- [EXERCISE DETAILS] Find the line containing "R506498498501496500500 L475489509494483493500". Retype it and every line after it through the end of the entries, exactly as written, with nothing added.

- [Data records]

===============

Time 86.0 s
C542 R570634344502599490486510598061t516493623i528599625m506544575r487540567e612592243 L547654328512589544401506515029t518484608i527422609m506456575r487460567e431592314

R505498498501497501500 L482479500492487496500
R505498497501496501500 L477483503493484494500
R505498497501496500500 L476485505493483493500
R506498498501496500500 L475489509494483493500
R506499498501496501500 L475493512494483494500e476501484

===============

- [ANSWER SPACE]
R506498498501496500500 L475489509494483493500
R506499498501496501500 L475493512494483494500e476501484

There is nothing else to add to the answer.